The Future of Cruise Industry
Cruise industry has rapidly developing since 1990s; it becomes not only as transportation tool, but a modern way of travel and even lifestyle. It is regarded as ‘floating resorts’. This journal article focuses on the future development of cruising industry. It examines cruise industry on five main factors: the structure of the industry: high concentration and enter of Low-Cost cruise lines; the potential customers: whether aging population or young generation would be the major group of consumers; destinations and markets: define the most popular destinations and core markets, as well as the exploration of new markets and destinations; the new innovation of sea-based apartment, the safety and security issues, which significant raised concern recently; and whether the cruise industry is environmental sustainable. Three key sources are used to compare and contrast the viewpoints: Hospitality 2010, which is written by Dr.
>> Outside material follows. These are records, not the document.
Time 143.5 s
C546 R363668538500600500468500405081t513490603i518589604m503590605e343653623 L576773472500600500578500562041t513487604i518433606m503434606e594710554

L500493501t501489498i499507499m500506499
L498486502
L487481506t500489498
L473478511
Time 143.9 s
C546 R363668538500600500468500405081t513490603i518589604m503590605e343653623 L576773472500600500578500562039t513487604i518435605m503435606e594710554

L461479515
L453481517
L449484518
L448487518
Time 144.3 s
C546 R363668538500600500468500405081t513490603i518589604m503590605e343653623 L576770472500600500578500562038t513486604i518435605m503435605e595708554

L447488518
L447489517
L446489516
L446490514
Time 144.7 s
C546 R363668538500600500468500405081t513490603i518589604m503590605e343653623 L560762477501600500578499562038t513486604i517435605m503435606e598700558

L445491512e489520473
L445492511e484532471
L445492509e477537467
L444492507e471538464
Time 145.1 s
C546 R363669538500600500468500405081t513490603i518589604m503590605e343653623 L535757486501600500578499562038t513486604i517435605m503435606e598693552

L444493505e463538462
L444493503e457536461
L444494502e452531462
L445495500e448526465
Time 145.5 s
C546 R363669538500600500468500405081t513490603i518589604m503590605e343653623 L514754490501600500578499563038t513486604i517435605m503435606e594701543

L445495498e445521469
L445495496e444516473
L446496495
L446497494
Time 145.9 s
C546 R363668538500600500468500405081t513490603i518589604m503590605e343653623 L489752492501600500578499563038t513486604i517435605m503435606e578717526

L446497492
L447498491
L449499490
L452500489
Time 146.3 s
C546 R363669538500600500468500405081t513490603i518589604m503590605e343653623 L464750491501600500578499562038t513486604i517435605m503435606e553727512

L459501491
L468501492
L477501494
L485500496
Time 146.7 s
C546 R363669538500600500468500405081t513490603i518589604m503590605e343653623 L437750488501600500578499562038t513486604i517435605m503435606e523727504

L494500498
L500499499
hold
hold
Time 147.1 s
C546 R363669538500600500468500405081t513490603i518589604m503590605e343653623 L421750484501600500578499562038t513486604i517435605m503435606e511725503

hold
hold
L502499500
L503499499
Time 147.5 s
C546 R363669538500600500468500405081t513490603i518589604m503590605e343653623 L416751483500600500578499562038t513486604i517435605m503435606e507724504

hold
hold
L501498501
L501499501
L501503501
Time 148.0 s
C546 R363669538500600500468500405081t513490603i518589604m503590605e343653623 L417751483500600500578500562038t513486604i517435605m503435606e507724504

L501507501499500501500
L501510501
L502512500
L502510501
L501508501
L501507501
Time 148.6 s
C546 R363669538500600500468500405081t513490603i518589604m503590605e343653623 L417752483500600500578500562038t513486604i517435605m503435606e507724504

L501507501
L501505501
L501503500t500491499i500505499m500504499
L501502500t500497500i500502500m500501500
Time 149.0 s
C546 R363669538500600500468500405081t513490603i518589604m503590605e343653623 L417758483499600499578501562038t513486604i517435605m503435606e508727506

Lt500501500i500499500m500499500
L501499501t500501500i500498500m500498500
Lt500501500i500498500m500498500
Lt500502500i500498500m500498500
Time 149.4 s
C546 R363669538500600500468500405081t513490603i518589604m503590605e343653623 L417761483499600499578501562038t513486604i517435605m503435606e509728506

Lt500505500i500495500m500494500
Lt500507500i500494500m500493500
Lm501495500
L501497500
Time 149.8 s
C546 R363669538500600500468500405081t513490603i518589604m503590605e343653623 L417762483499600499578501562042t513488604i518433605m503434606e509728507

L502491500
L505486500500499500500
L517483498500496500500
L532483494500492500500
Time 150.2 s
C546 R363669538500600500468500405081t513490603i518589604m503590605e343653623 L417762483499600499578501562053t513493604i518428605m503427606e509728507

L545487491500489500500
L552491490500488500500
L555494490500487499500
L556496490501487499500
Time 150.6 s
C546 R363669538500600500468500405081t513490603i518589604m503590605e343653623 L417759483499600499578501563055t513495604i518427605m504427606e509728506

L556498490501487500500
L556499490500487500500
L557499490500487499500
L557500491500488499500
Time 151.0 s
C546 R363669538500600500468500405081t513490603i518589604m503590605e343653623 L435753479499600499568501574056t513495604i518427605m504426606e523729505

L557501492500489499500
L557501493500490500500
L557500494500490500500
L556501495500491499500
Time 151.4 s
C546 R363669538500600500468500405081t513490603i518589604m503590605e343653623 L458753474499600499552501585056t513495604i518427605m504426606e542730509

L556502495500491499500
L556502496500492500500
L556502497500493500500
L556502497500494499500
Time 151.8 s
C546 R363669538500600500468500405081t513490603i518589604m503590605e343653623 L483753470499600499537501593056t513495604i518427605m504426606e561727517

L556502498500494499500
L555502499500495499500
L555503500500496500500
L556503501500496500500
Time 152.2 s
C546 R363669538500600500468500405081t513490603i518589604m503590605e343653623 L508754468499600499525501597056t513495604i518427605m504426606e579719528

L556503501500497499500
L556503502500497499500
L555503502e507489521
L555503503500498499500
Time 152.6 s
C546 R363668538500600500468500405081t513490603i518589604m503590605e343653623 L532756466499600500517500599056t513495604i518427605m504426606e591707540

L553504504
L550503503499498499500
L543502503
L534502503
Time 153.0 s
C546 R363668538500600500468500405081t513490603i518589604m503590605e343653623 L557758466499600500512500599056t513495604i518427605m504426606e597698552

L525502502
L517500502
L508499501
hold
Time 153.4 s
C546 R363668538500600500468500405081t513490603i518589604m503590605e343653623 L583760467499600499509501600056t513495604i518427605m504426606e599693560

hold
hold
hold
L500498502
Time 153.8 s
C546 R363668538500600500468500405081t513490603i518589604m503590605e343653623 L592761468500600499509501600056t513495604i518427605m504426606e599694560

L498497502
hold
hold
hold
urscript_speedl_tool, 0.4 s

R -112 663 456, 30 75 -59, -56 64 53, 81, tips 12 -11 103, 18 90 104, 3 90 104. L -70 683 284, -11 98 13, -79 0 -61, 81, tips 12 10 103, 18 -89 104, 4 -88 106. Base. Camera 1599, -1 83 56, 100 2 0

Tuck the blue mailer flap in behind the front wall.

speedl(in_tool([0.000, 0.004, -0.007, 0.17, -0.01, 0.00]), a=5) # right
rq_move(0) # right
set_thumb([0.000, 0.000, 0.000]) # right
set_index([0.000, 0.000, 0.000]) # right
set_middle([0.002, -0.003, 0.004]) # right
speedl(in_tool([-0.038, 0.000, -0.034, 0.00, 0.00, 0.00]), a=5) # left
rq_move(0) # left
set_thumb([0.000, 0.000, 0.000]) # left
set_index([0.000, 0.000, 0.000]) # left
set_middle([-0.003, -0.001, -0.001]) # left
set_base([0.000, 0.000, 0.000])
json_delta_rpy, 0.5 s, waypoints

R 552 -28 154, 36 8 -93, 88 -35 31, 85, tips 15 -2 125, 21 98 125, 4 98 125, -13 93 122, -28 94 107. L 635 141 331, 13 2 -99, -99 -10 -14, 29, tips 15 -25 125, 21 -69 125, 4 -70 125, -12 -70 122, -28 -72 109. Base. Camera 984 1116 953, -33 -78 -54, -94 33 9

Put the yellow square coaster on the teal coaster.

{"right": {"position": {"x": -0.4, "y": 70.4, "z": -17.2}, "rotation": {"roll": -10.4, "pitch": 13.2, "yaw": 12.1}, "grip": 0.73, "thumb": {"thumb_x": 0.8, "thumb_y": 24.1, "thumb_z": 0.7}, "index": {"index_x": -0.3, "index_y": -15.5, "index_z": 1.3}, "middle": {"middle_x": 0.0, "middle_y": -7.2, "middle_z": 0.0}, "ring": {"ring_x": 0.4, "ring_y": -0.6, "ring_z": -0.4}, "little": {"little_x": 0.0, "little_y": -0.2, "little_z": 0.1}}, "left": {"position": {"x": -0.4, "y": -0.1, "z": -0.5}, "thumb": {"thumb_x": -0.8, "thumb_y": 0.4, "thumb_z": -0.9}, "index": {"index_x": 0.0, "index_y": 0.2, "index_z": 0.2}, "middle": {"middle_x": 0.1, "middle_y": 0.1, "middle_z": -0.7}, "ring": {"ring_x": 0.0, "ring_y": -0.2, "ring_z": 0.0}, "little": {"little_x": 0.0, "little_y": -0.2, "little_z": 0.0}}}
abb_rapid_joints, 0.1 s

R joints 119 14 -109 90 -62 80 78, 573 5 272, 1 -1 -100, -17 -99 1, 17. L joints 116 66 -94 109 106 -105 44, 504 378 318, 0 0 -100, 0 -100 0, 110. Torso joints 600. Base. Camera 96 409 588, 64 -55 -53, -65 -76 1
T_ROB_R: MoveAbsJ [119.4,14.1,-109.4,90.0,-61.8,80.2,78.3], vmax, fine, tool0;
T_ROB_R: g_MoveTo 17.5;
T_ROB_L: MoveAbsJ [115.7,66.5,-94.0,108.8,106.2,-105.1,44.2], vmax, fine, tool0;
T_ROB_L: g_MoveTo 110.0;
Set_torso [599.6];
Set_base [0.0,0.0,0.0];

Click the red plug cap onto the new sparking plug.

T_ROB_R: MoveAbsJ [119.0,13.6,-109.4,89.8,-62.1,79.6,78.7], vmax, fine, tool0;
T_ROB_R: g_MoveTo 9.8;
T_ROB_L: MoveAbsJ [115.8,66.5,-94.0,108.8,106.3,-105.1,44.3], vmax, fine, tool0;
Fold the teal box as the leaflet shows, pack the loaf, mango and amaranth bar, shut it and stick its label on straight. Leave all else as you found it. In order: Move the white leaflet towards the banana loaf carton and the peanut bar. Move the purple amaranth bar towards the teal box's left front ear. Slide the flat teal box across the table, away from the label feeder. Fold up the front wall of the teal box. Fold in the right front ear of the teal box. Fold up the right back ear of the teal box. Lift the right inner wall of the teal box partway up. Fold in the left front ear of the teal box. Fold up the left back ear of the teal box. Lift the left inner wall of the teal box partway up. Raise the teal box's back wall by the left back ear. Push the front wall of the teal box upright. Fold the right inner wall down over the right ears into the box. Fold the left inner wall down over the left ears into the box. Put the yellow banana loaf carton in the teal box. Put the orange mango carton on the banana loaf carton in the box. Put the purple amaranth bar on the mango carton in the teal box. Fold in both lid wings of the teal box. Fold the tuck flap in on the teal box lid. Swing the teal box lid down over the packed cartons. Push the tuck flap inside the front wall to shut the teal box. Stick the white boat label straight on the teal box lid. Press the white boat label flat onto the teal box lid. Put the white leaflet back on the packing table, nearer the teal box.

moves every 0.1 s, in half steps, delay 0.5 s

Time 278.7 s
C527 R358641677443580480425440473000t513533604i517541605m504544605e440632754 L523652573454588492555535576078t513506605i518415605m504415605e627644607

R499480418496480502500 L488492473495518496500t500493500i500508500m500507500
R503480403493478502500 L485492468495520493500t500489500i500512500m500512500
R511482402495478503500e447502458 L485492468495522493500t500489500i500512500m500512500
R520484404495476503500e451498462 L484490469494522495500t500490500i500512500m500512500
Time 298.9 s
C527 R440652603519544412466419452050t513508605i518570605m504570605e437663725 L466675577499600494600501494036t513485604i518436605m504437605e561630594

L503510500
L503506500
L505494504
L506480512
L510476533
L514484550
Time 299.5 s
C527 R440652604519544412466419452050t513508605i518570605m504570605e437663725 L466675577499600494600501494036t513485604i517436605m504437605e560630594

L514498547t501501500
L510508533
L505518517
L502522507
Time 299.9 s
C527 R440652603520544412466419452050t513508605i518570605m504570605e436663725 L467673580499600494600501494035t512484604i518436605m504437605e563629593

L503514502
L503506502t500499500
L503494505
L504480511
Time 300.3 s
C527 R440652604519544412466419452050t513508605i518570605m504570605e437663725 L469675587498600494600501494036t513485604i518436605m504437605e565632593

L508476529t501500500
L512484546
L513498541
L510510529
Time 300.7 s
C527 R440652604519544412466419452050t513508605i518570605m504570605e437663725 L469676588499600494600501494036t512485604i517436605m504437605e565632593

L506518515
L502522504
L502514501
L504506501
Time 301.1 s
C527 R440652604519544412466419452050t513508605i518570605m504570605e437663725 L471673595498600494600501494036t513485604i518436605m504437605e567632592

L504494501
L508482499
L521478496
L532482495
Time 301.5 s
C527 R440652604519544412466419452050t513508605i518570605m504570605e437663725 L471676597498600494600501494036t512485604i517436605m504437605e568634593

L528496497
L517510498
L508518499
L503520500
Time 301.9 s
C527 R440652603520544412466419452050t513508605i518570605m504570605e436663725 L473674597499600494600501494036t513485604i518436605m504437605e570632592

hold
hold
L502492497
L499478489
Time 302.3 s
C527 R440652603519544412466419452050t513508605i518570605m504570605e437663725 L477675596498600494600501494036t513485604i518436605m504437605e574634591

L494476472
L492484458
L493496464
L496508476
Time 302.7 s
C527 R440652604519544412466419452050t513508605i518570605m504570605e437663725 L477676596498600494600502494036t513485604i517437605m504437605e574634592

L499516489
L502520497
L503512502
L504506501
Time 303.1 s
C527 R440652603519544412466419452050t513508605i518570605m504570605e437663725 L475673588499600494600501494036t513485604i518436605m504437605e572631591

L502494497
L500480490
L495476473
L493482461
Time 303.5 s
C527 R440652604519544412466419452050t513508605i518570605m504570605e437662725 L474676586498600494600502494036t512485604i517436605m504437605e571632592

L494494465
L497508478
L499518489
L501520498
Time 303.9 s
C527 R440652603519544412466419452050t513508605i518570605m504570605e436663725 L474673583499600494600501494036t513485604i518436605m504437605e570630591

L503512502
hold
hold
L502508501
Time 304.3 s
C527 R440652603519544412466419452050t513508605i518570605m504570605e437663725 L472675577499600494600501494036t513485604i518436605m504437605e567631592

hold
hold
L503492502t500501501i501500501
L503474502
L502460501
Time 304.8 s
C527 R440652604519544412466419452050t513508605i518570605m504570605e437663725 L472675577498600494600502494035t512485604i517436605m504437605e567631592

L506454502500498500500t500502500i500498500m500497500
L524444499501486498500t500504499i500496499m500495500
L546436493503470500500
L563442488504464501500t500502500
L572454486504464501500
Cetron; Cruise Ship Tourism, written by Dr. Dowling; and the Cruise Ship Experience, written by Dr. Douglas. These key sources are very up-to-date and reliable, the key authors are admitted as experts whether in the business or academic field, their works are in line with the topic. This journal article identifies current situation and the future developing trends of the cruise industry. It concludes that he cruise industry has a very bright future if proper measurements and regulation are being introduced and well implemented.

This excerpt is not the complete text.